Unlike today, when the complete shutdown of sports has fans missing watching games and student-athletes unable to compete, the seasons were starting in 2005. College football’s opening weekend was coming up, as was the NFL season. NCAA volleyball and soccer seasons were underway. Just a few days after arriving in Dallas, with no other part of the university functioning at full capacity, Green Wave teams were asked to “carry the torch, be the face and represent the name” of Tulane University by continuing to compete during the fall semester while its students, faculty, staff, fans and the entire community were displaced.
That brought another challenge—finding locations where teams could gather, practice, work out, attend classes, live and even play games. Eventually, the athletic department sent its teams, coaches, staff and their families to four different campuses in Louisiana and Texas, using donated equipment, makeshift uniforms and sharing practice space with teams who opened their doors to the Green Wave.
At both Tulane and NIU, the safety and well-being of our student-athletes has been the top priority. In 2005, that involved making sure the students were safely evacuated from New Orleans, getting them to their new campuses and enrolled in classes, and providing them with room and board, uniforms, equipment, work out gear and more. When seasons were suddenly canceled on March 12, NIU staff and coaches quickly arranged to bring teams that were on the road back to campus. During this stay-at-home order, Huskie coaches and sports administrators organize virtual team meetings via Zoom or Microsoft Teams, academic coordinators arrange tutoring sessions, athletic trainers check-in via text and more. The health and safety of student-athletes, even during a time when teams must be apart, remain at the forefront of our actions.

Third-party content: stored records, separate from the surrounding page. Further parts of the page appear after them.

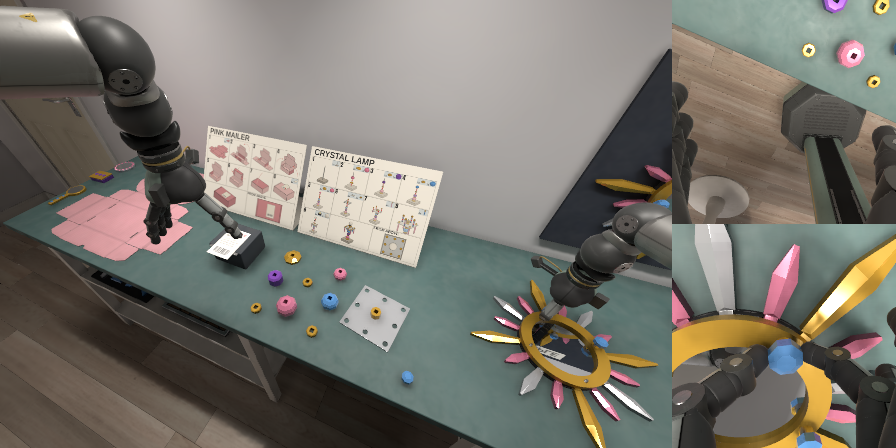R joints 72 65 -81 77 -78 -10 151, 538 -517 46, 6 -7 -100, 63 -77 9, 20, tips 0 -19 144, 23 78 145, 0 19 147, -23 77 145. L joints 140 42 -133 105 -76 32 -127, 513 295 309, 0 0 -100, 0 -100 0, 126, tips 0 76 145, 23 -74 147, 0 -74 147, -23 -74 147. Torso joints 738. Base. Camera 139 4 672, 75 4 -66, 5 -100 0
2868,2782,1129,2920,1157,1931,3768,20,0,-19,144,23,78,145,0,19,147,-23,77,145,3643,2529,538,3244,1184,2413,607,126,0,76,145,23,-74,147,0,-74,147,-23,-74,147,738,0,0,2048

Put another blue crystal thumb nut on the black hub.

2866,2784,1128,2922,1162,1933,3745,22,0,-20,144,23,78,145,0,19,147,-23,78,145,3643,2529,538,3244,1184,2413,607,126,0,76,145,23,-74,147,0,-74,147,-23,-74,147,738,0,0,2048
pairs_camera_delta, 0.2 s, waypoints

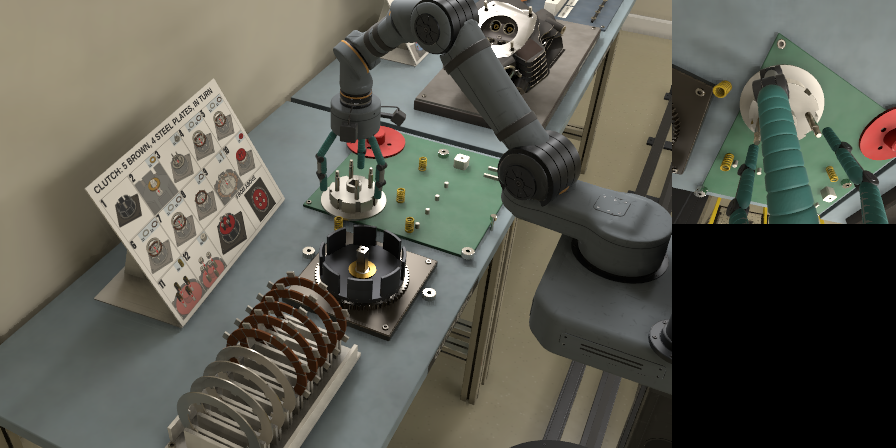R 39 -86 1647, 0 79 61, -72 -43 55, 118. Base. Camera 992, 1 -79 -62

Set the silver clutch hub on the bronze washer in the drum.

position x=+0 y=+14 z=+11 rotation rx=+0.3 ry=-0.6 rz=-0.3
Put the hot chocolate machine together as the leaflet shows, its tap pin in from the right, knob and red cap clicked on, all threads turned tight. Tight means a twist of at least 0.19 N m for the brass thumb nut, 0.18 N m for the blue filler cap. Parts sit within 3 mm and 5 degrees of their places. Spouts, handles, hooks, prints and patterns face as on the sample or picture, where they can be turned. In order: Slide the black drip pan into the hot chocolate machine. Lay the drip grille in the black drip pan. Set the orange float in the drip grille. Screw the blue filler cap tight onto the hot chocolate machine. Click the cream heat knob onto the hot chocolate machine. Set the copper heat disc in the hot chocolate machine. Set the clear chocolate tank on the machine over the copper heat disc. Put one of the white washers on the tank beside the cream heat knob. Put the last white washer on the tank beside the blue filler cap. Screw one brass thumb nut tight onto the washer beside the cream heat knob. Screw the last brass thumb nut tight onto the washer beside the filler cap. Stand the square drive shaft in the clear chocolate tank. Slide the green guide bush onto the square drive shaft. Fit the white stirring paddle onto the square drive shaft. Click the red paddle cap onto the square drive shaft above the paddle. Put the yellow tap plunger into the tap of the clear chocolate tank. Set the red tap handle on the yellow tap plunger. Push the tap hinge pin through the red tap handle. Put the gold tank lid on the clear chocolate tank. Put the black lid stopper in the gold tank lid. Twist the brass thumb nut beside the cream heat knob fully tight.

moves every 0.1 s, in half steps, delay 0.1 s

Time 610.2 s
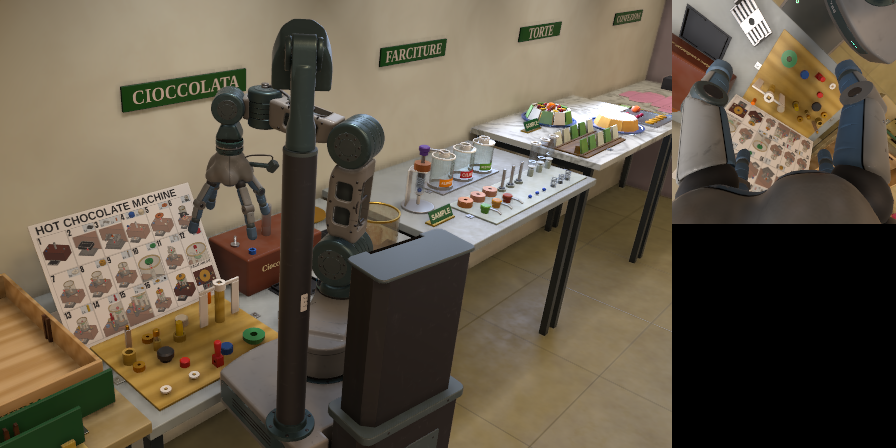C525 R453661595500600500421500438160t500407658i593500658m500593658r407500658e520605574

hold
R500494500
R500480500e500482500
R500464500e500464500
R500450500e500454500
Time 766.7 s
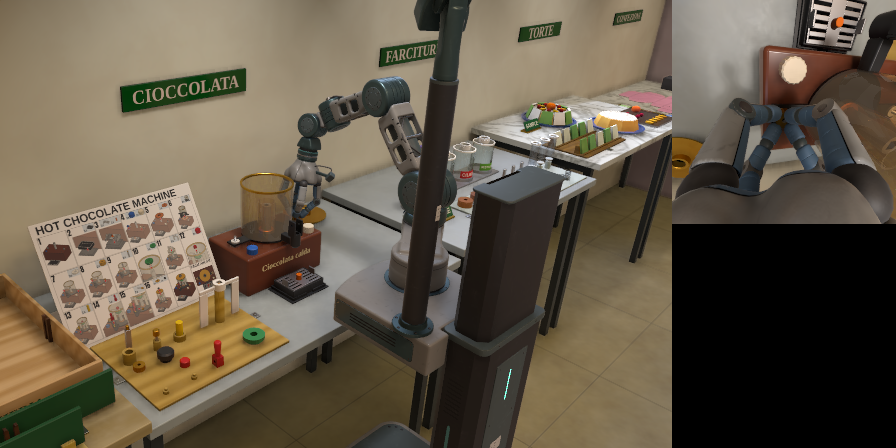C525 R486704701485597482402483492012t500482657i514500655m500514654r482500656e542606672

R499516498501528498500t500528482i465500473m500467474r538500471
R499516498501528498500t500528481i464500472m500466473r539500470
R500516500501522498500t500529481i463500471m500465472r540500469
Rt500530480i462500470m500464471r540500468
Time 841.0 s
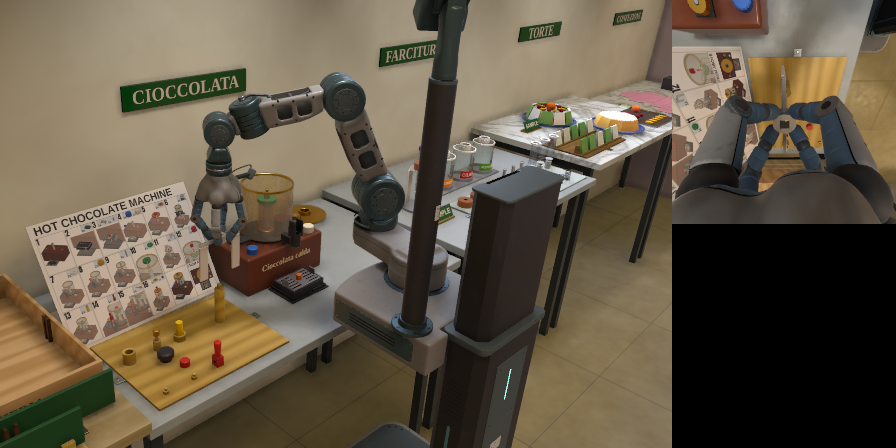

Both of these unprecedented situations presented (and still present) daily challenges and issues that must be worked through. This was especially true in the early days of the crisis when leaders have to make timely decisions; information must be gathered and plans put into action. Today, just like in Katrina, no one knows exactly what the future—whether next week, next month, three months or a year from now—looks like.
On Thanksgiving Day, 2005, I left the garage apartment in Dallas where I lived that fall and returned “home” to New Orleans, although it was not the New Orleans I had left. Tulane student-athletes completed the semester on their temporary campuses, and the football team finished the season after playing 11 games in 11 different stadiums in 11 weeks. I was there for all of them. On December 18, 2005, the Green Wave women’s basketball team played a home game on Tulane’s campus, the first collegiate or professional competition in the city since Hurricane Katrina.
Today most of us are able to be—in fact, we are required to be—at home. It seems difficult until you think about not being able to get home. We’re able to use technology that goes well beyond text messaging to learn, to work and to connect. Northern Illinois University is up and running, if not in the traditional sense.
When we are able to leave our homes and return to our offices, when businesses re-open, when people can once again gather and the Huskies can take the field, there are sure to be continuing financial, social and societal effects of this COVID-19 crisis. Life may not be the same, but we will adapt, and we will go on.
Donna Turner is the Associate Athletics Director for Athletic Communications for NIU. She served as Tulane’s Assistant Athletics Director for Media Relations from 2000–06.